Dragagem e derrocamento são técnicas de engenharia que consistem em retirada de materiais do rio. Enquanto a primeira é usada para sedimentos e rochas do fundo do leito, a segunda é a retirada de material não originado de assoreamento, em especial rochas e pedras, como as que formam o Pedral do Lourenço.
O projeto está em andamento e o licenciamento para a obra prossegue mesmo sem consulta prévia dos indígenas e comunidades afetadas. As obras serão executadas pelo consórcio DTA/O’MARTIN, composto pelas empresas DTA Engenharia e O’ Martin-Serviços e Locação Ltda, que venceram uma licitação realizada em 2016. O licenciamento é feito pelo Ibama e a expectativa é que até março seja concedida a licença prévia.
Os Impactos
Às margens do rio Tocantins vivem povos indígenas, quilombolas, ribeirinhos, pescadores, extrativistas e agricultores familiares. São populações cujo modo de vida está profundamente ligado ao rio, que também é fundamental para a economia da região.
A construção da hidrovia irá desencadear uma série de impactos ambientais, sociais, econômicos e culturais irreversíveis. No centro disso tudo, as comunidades que habitam na região são as mais afetadas. Povos ribeirinhos e comunidades quilombolas que dependem do rio para sua subsistência. Se, para as grandes empresas, o projeto é favorável, para a população local, é desastroso.

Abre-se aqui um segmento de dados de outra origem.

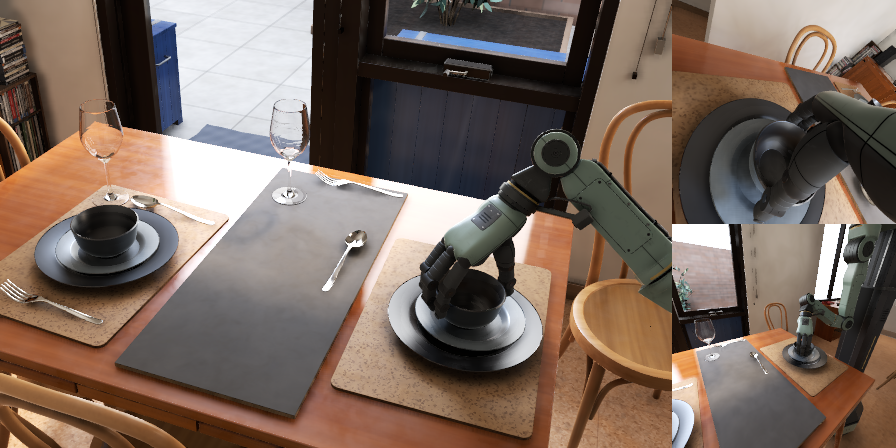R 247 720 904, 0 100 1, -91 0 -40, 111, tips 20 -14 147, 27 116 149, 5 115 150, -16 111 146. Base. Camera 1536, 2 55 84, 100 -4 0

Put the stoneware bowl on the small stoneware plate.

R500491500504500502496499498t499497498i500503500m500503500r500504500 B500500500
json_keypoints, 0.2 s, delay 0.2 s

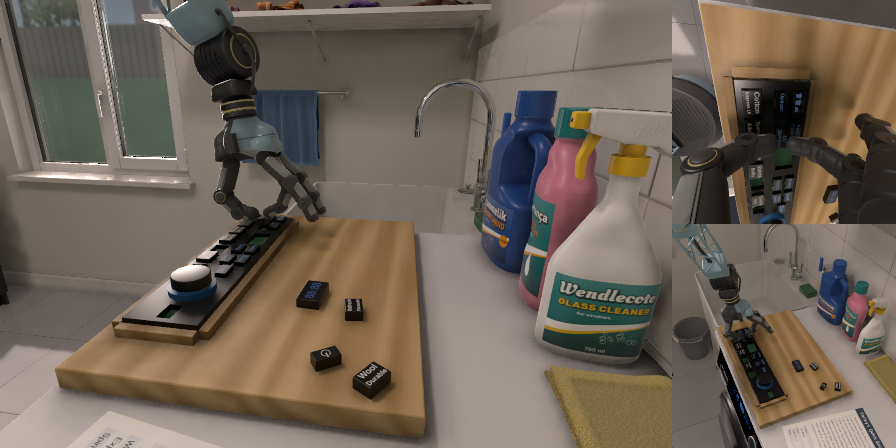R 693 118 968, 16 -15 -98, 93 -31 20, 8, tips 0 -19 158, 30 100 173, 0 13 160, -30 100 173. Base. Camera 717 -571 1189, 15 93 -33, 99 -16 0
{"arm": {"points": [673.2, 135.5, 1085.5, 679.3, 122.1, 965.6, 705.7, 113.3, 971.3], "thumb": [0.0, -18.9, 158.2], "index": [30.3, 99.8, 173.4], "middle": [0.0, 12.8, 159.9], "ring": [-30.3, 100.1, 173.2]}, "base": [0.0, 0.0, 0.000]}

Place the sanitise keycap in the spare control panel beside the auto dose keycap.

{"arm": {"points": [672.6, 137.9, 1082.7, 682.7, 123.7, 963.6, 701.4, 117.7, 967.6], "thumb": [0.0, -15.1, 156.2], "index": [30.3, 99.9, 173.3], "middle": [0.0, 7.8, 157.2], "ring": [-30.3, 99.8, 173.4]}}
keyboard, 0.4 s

Entre os prejuízos listados pelos organizadores da caravana estão:
1. Aumento do risco de erosão e de assoreamento dos rios e canais, causando perda de qualidade da água e da biodiversidade, principalmente de espécies de peixes;
2. Sobreposição de áreas de pesca com o canal da Hidrovia, o que irá gerar perdas de ambientes de pesca, insegurança alimentar e, consequentemente, perdas de receitas para os moradores e municípios;
3. Poluição por defensivos, resíduos urbanos, industriais ou de extração mineral, e óleo combustível das próprias embarcações;
4. A circulação pelo rio sendo determinada pelo fluxo das barcaças, ou seja, a prioridade não vai ser o ribeirinho transportando sua produção, mas sim, as barcaças com o minério;
5. Introdução de novas doenças na região, diante do aumento da migração populacional induzida e favorecida pela hidrovia;
6. Substituição indiscriminada de matas e florestas por monoculturas agrícolas, principalmente a soja;
7. Perda de fertilidade e salinização do solo devido à irrigação;
8. Ocupação das margens do rio pela extração indiscriminada de minério;
9. Mudança no modo de vida e perda de bem-estar das populações locais.